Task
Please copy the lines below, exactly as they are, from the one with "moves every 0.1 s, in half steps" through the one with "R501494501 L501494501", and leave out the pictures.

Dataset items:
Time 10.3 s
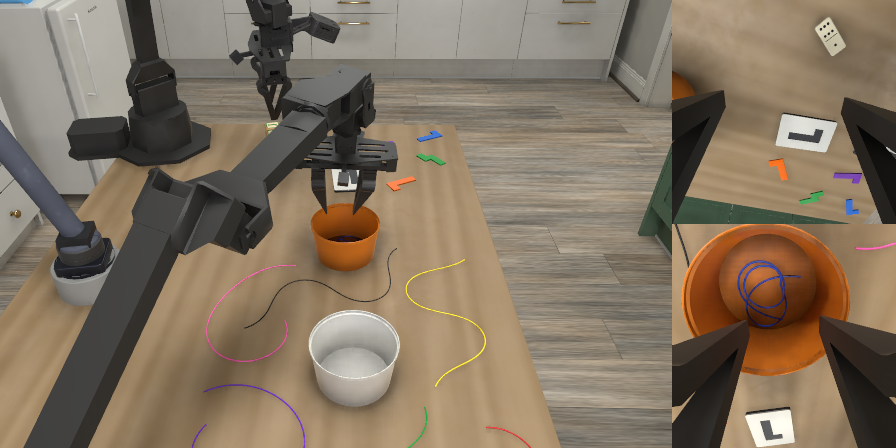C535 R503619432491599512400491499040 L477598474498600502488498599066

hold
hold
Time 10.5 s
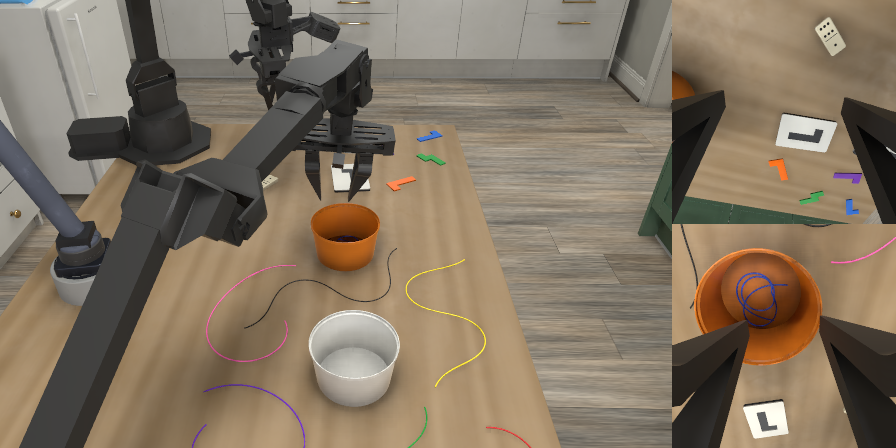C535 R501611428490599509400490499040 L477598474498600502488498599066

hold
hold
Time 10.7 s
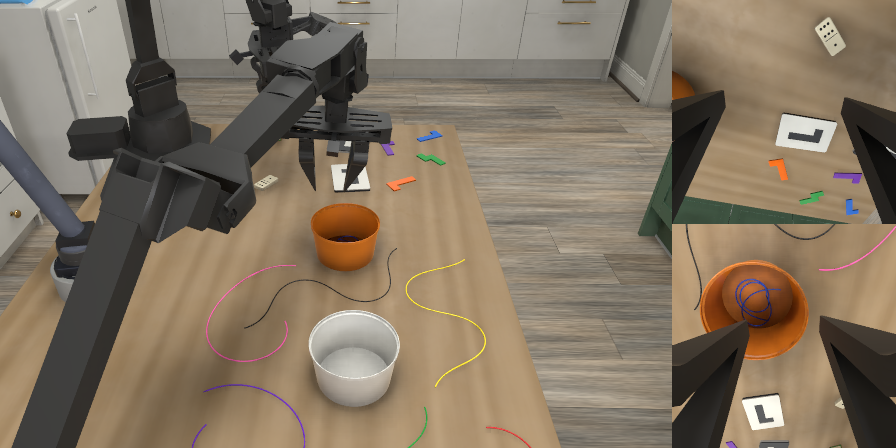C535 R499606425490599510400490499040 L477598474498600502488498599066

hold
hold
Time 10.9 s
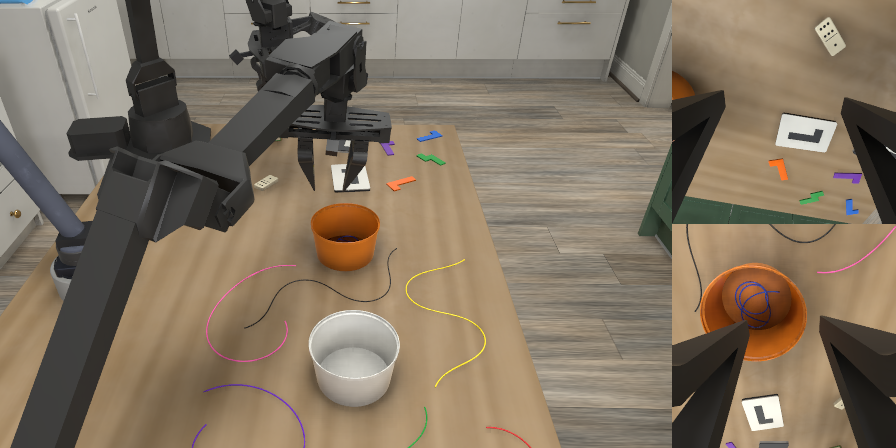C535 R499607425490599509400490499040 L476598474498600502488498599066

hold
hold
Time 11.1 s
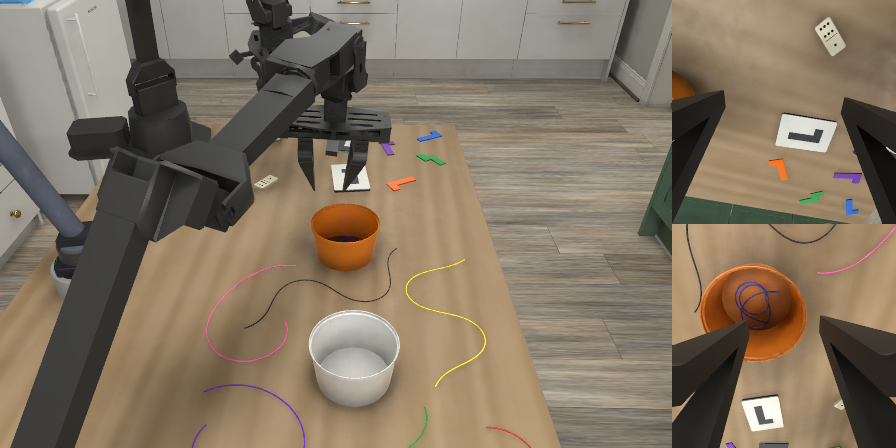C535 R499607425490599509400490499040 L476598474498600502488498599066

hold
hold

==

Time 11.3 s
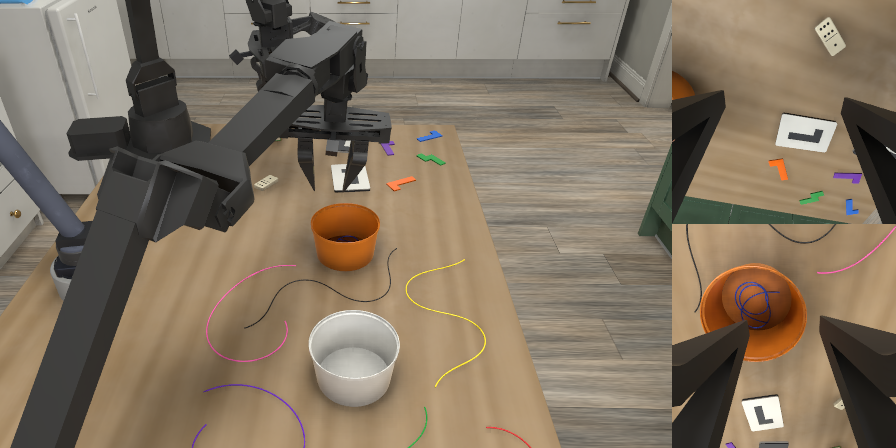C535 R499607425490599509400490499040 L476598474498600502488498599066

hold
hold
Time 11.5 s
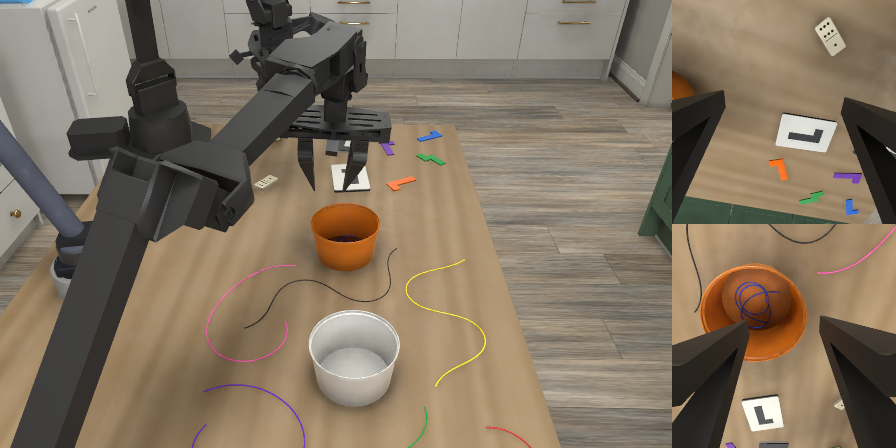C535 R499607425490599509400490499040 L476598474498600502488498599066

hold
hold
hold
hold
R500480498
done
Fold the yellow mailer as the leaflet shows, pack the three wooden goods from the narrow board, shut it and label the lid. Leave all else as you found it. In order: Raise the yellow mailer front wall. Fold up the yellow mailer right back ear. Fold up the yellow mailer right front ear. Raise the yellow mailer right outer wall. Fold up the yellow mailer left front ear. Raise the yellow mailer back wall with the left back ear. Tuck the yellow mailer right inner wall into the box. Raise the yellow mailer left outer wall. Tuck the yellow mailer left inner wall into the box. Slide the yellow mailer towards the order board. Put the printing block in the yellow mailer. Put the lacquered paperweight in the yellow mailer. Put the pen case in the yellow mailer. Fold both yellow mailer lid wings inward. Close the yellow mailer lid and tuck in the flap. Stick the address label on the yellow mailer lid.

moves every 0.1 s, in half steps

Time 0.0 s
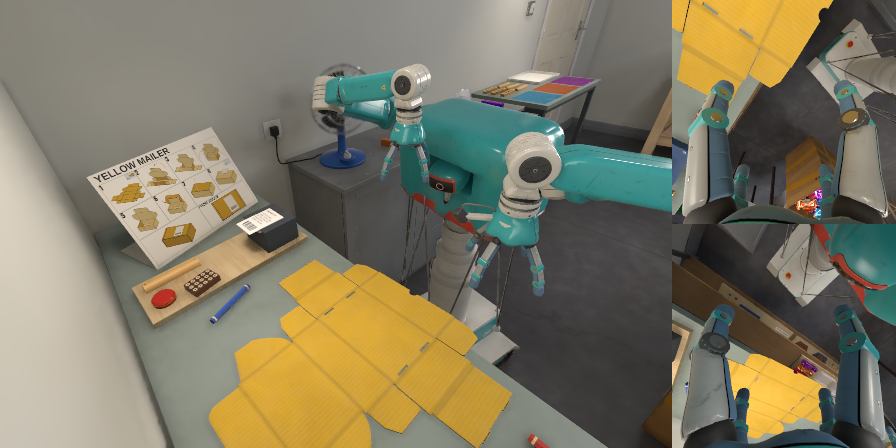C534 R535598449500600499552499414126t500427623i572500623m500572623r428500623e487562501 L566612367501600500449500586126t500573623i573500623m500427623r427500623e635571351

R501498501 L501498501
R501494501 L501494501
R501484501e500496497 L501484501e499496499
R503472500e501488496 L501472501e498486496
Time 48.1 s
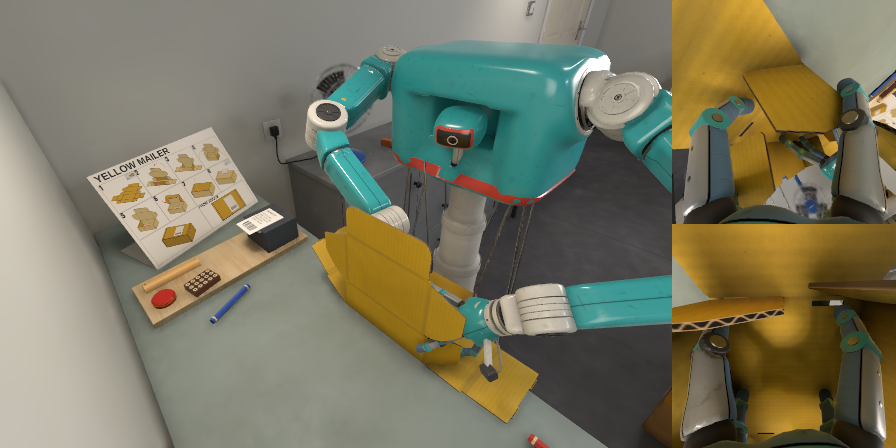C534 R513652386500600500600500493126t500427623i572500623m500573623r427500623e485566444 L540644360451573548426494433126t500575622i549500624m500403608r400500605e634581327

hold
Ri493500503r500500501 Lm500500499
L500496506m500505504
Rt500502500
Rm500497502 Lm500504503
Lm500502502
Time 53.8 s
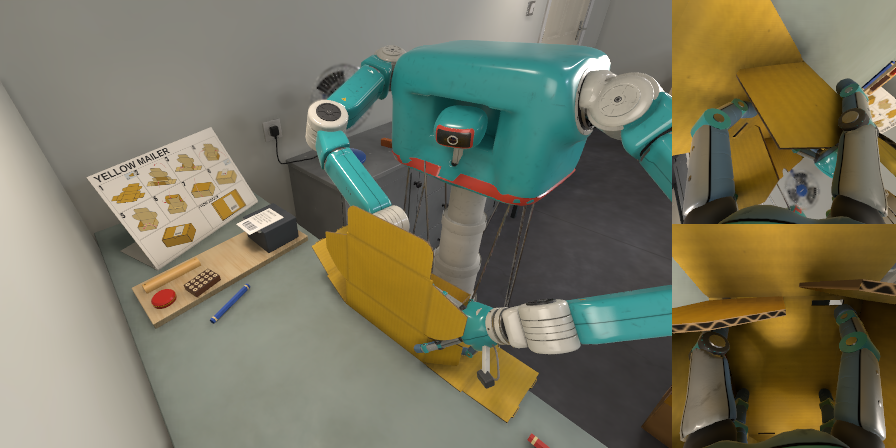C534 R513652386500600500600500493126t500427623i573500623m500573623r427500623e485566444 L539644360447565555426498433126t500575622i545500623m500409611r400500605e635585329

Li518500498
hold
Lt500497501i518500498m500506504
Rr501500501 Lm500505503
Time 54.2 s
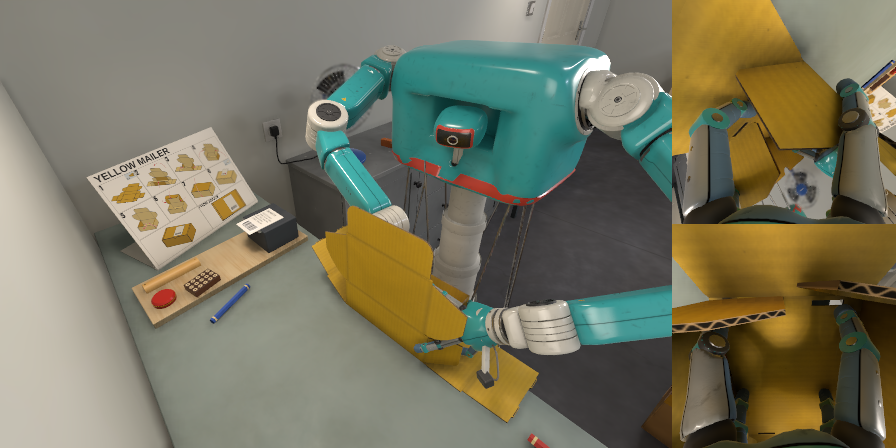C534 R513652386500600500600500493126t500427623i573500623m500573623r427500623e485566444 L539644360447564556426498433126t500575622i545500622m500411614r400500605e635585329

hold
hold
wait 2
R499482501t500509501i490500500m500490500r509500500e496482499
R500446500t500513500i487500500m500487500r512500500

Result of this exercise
moves every 0.1 s, in half steps

Time 0.0 s
C534 R535598449500600499552499414126t500427623i572500623m500572623r428500623e487562501 L566612367501600500449500586126t500573623i573500623m500427623r427500623e635571351

R501498501 L501498501
R501494501 L501494501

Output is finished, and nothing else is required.